Now we can use the trained model to split an input document into multiple documents. We assume that we have a document that consists of several documents and therefore needs to be separated.

# run the prediction with the Context Aware File Splitting Model
new_documents = []
current_document = None
for page in test_document.pages():
    pred = file_splitting_model.predict(page)
    if pred.is_first_page:
        # create a new Document when a first Page is found
        if current_document is not None:
            new_documents.append(current_document)
        current_document = project.create_document(category_id=YOUR_CATEGORY_ID)
        current_document.add_page(page)
    else:
        # add the Page to the current Document
        current_document.add_page(page)
# add the last Document to the list
new_documents.append(current_document)

The variable new_documents now contains a list of separate documents extracted from the original input document.
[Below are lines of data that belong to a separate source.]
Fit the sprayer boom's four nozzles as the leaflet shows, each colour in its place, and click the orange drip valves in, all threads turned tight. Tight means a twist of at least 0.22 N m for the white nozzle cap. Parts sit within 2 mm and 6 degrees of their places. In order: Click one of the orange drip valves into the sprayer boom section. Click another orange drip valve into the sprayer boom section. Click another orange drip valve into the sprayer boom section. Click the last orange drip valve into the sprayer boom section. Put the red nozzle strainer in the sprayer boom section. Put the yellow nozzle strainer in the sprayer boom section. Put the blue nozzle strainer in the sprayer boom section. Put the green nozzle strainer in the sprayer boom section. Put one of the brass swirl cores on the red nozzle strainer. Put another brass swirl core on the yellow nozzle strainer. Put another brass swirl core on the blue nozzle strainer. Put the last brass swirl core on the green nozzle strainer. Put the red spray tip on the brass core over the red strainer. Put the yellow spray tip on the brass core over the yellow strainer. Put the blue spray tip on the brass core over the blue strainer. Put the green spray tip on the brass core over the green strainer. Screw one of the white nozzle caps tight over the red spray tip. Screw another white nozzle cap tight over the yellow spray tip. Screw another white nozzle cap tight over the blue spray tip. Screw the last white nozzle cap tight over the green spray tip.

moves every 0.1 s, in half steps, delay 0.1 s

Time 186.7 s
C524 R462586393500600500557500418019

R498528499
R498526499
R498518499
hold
Validation through Human-in-the-Loop UI

Document processing is an important component in various industries, such as banking, insurance, and legal. The process of scanning and filing multiple documents can be time-consuming, and there is often a need for an automated solution that can divide and organize these documents. However, automated solutions are not always perfect and can miss important details or misidentify a document type. This is where a human interface, the Document Validation UI (DV UI), comes into play.

split document

DV UI is a tool that allows people to interact with an automated document processing system to validate and correct its output. The DV UI provides an interface for users to review and verify automated document splitting and file organization and make corrections as necessary. Users can also train the AI system to recognize new document types to ensure the accuracy of future splits and organization.

Using DV UI to fine-tune the AI that automatically splits scans and files can significantly improve the accuracy and efficiency of document processing. The AI system can learn from the user's corrections and update its algorithms to better recognize document types and split them accordingly. The more data the AI system receives from the user, the more accurate it becomes, so less manual intervention is required over time.
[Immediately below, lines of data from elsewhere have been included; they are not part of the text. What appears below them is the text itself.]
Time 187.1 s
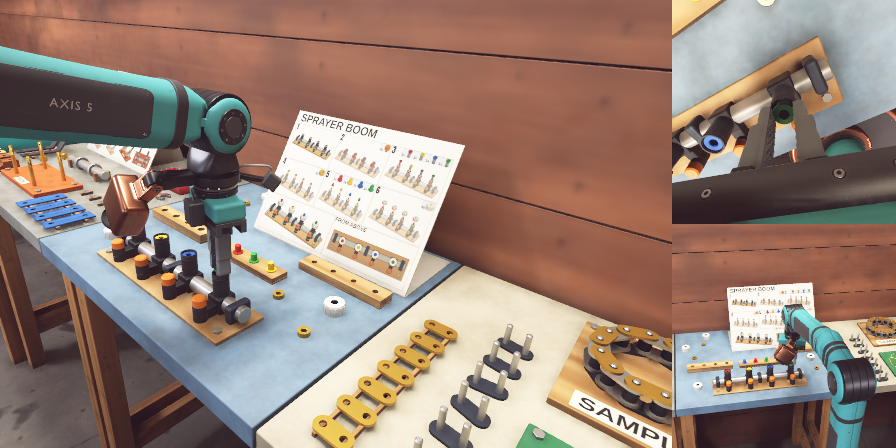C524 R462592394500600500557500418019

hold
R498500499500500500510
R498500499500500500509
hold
categorize and rename document

In addition, by using DV UI for document processing, companies can save time and money, as the system can process more documents in less time with fewer errors. This means that companies can focus their resources on other important tasks, such as analyzing the data extracted from the processed documents, instead of manually organizing and splitting them.

In summary, DV UI is an indispensable tool for fine-tuning AI that automatically splits scans and files containing multiple documents. Its use can significantly improve the accuracy and efficiency of document processing, reduce the need for manual intervention, and allow organizations to focus on other important tasks.

Conclusion Document separation and document classification

In this example, we have shown how to use the Konfuzio SDK to use a trained model to split an input document into multiple separate documents. Automatic document splitting is particularly useful for processing batches of paper documents or PDF files that contain multiple separate documents. With the Konfuzio SDK, developers can quickly and easily train their own models and apply them to new documents.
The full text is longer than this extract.